Text(0,0.5,'Sellers')

From the figure above, we can see that HSBC Bank has an extraordinary good performance that nearly no loan came from HSBC Bank was default at the end. However, we must keep in mind that HSBC only sold a little more than 5 hundreds loans to Finnie Mae in this quater. This number is really small compared to other banks. The low default rate of HSBC's loan may be biased since the data amount of HSBC may be not enough.
Loans purchased from the following major banks have lower default rate than the overall market: JP Morgan Chase, Wells Fargo, First Tennesse Bank, PNC Bank, Citi Mortgage and Chase Home Finance.
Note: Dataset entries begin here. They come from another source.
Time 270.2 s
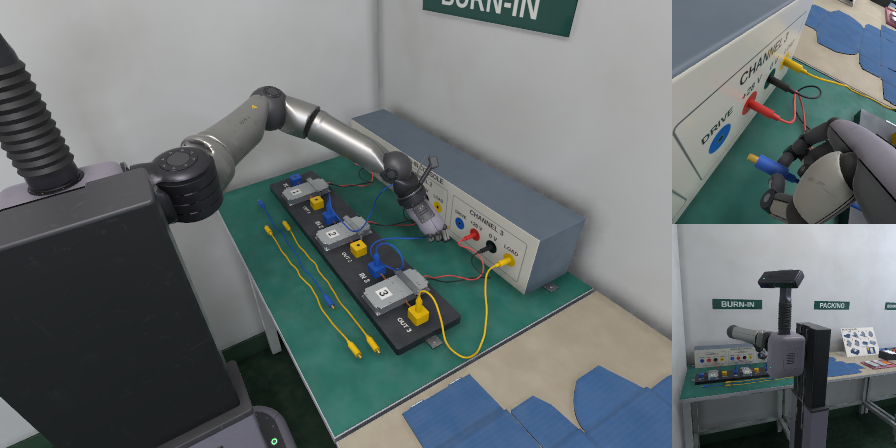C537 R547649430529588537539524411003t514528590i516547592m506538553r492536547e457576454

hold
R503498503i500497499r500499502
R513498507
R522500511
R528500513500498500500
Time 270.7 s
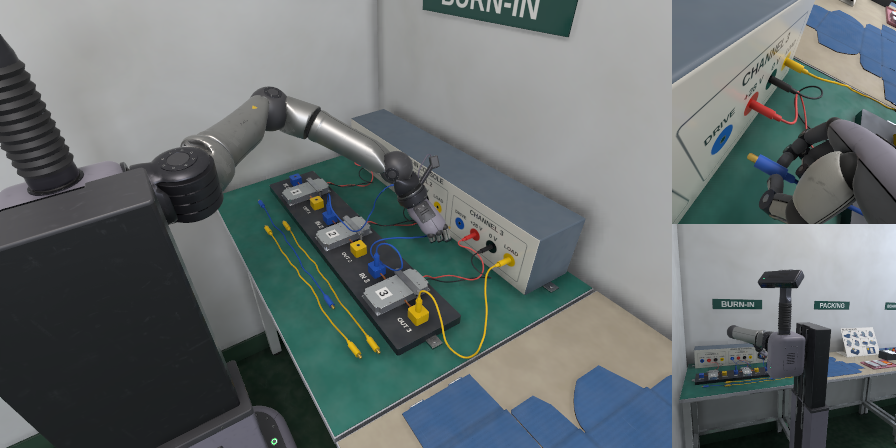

Considering that these banks are already large commercial banks, we were confident to say that these banks show stronger capability at risk management.
On the other hand, some major banks such as Bank of American performs worse than overall average. We suggest that Fannie Mae should reduce the number of loans purchased from these banks.
We also noticed an interesting phenomenon related to all the smaller banks that are not listed specifically in the dataset. It can be seen that the average default rate of smaller banks are lower than all other major banks except HSBC. Our guess is that those smaller banks have more local connections to their customers and those connections help them know the borrowers better during mortgage application processes.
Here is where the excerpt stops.